Enablers do a lot of damage in the name of love.
What is “enabling?” It’s removing the natural consequences of a behavior.
So when I ran across this explanation of enabling I knew I wanted to share it far and wide:
People who “enable” tend to see their behavior as an expression of devotion. But enabling is its own form of dysfunction because the enabler is avoiding the discomfort that results from saying “no.” It is … a function of being afraid and insecure.
This makes a lot of sense. The enablers I know are people-pleasers, folks who just can’t say “no.” They think they’re “being nice” but the fact is, they’re hurting the person they are enabling. Enabling parents (and I do know some of those) do more harm than they can even imagine because children of any age need to know that adult life requires dealing with limits. When none are set, maturation is stunted. It’s hard to be an adult if you’ve been catered to for most of your life.
Dickinson says enabling is rooted in being afraid and insecure, and while I’d never thought of it that way, I think she’s right.

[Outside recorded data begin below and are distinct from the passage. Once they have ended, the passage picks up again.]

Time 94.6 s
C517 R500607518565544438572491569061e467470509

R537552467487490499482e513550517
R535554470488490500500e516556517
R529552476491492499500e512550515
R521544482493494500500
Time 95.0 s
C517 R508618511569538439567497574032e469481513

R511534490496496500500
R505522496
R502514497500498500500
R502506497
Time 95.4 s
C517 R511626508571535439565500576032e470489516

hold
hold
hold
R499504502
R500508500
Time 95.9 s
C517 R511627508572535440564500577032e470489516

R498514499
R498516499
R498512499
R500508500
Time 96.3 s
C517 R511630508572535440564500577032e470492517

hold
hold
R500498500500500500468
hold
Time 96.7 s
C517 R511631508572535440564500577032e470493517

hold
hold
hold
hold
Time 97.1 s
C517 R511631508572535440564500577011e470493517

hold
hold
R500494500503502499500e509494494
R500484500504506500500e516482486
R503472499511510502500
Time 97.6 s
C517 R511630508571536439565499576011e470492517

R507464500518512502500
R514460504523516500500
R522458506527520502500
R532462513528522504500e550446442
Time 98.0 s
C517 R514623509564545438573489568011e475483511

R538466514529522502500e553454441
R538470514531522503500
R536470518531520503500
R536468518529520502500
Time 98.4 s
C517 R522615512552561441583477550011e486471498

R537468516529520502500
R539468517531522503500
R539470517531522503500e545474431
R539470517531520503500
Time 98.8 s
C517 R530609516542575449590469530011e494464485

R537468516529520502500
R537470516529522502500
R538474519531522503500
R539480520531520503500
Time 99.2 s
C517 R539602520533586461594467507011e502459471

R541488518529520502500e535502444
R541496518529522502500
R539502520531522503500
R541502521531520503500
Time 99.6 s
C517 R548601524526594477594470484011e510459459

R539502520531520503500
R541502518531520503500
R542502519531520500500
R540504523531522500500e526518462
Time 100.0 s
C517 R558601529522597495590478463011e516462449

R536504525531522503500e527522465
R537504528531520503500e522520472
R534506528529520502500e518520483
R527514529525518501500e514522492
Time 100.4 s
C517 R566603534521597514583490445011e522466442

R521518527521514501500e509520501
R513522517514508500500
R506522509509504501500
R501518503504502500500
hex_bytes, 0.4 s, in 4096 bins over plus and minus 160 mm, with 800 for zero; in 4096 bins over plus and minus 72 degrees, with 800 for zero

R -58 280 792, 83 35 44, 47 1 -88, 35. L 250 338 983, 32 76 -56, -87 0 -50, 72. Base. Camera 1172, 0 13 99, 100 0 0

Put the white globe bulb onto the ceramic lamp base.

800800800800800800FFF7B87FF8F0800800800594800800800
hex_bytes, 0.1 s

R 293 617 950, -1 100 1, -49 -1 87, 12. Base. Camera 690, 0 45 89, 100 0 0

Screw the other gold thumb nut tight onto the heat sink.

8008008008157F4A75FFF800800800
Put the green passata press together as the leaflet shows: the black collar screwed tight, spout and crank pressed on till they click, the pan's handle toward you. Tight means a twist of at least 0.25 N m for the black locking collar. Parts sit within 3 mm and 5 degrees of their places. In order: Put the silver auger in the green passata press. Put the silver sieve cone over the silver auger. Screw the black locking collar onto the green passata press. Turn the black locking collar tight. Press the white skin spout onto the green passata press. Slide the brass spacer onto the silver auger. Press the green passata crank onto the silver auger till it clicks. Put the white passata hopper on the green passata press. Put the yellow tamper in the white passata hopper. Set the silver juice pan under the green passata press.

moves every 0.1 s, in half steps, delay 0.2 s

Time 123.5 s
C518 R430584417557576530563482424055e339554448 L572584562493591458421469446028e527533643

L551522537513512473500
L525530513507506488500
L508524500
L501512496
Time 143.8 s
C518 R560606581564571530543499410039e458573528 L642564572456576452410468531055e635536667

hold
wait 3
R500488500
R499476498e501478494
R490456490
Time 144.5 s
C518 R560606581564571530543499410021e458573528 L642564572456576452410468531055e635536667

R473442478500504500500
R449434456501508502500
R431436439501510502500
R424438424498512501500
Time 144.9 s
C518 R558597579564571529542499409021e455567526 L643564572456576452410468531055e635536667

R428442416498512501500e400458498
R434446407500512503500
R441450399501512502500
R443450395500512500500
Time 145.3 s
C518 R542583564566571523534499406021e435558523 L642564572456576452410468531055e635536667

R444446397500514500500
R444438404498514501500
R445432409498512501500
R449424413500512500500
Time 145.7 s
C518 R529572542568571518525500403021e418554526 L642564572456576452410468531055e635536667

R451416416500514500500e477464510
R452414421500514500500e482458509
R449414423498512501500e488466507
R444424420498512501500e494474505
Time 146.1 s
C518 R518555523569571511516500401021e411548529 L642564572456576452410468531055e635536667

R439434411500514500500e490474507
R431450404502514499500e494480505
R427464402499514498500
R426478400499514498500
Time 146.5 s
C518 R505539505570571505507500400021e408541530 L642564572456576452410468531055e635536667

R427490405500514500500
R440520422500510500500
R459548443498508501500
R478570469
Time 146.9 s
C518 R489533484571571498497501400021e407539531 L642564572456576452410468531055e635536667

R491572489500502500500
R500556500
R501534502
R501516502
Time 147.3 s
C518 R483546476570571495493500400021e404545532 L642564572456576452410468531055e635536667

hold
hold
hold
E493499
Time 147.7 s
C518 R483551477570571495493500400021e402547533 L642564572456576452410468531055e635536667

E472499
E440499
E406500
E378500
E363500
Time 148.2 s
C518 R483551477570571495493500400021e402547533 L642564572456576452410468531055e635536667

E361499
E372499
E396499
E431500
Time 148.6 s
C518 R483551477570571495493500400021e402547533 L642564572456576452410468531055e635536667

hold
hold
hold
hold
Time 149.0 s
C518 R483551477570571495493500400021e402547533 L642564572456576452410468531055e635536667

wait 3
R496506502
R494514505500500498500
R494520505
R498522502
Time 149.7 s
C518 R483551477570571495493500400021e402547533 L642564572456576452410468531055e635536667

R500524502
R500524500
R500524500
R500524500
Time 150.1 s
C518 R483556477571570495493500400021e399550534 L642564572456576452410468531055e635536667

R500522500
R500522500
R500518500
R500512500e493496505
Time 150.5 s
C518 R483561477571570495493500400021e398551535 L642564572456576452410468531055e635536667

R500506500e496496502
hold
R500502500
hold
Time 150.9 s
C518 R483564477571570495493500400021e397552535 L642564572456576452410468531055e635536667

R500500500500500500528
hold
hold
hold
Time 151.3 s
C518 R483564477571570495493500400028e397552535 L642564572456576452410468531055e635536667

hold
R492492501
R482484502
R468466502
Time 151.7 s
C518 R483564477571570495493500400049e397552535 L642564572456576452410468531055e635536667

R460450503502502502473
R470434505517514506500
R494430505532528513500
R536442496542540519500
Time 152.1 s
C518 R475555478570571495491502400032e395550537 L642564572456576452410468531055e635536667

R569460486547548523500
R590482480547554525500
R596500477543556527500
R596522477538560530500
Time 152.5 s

Are you an enabler? Here are the the top signs that you are:
- You take over the other person’s responsibilities when s/he doesn’t do them.
- In an attempt to “keep the peace” and avoid conflict you don’t confront the issue.
- You don’t say “no.”
- You ignore and endure their behavior.
- You make excuses for them.
- You put your own needs aside so they can do what they want.
- You don’t allow them to face the consequences of their behavior.
Most enablers fail to recognize that thin line between helping and enabling.
So, are you an enabler? Do you know any enablers?